Data Mining: Practical Machine Learning Tools and Techniques (Ian Witten. Morgan Kaufmann 2011). A basic introduction to data mining. It uses Weka rather than R.

Introduction to Data Mining (Pang-Ning Tan, Michael Steinbach, Vipin Kumar. Addison Wesley 2005). A very accessible, yet comprehensive introduction to data mining. It requires only a minimal mathematical background, and includes data pre- and post-processing. Used as the textbook for Machine Learning 101 and 102 taught at the Hacker Dojo.

Regression, ANOVA, Statistics

Applying Regression and Correlation: A Guide for Students and Researchers (Dr. Jeremy Miles, Dr. Mark Shevlin. Sage 2000). A lovely introduction to regression, targeted to the non-mathematician. I enjoy how it starts by showing how the mean is a least-squares model: the mean minimizes the sum of squared residuals. Starting with the mean and progressing to simple linear regression makes it easier to understand multiple regression. This approach also makes it easier to see analysis of variance (ANOVA) as a form of regression.

Nonlinear Regression with R (Christian Ritz, Jens Carl Streibig. Springer 2008). This book focuses on nonlinear regression, going into deep practical detail about the R functions nls() and model diagnostics. It is not a book on theory. It is designed for self study for those familiar with, but not yet experts in regression and R.

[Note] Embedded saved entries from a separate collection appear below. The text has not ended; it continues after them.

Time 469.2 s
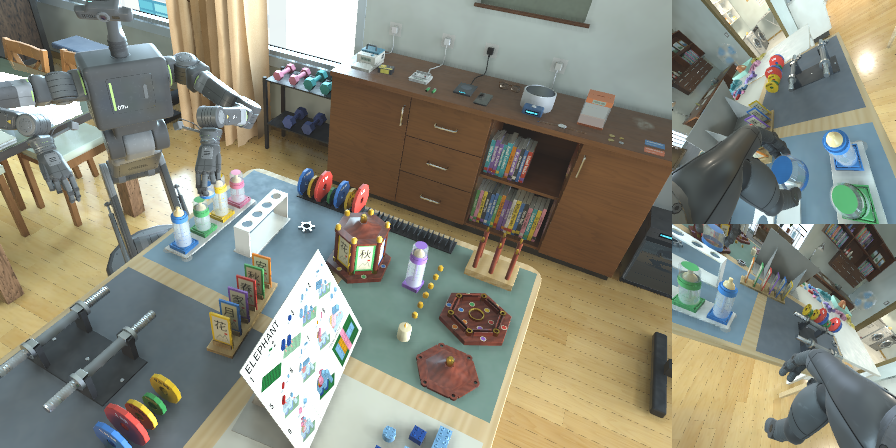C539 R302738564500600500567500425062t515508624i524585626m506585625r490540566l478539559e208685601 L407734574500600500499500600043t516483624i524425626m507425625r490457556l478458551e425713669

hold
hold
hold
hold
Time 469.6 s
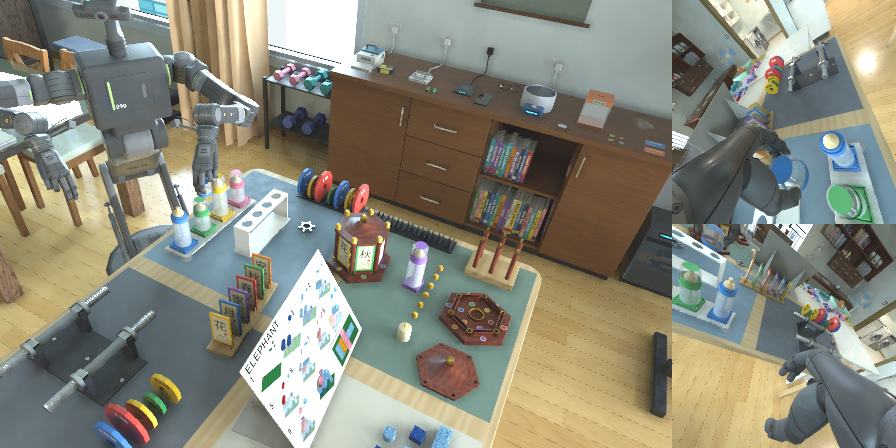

Statistical Methods, 8th Edition (George Snedecor, William Cochran. Iowa State University Press 1989). A classic, covering the basics from a very practical perspective.

Analysis of Variance (Henry Scheffé. Wiley 1959). A complete mathematical foundation for the analysis of variance; another classic. It assumed the reader is comfortable with calculus and linear algebra. It is designed for self-study.

Applications

Profiles in Performance: Business Intelligence Journeys and the Roadmap for Change (Howard Dresner, Wiley 2009). While not a book on data mining per se, it outlines the organizational issues necessary for success with business intelligence technologies. He defines four levels of organizational maturity as measured by six "performance-directed culture criteria." These include "transparency and accountability", and "availability and currency of information." The book is based on very detailed, insightful, and inspiring case studies.

Smart Enough Systems: How to Deliver Competitive Advantage by Automating Hidden Decisions
(James Taylor, Neil Raden. Prentice Hall 2007), This book focuses on the small descions made every day by an organization, such as those made by front-line customer service representatives. While each of these decissins may be very small, their cumulative effect is greater than the strategic descions that get most upper management attention. The author advocates for "enterprise decision management" to optimize precision, consistency, agility, and speed of these routine operational decisions. This can be accomplished by making suitable predictive models easily available and automatic.

PMML in Action (Alex Guazzelli, Wen-Ching Lin, Tridivesh Jena. CreateSpace 2010), The Predictive Model Markup Language (PMML) is an industry standard way of sharing predictive models between software applications. This book provides very practical advice for using and understanding PMML illustrated with thorough examples.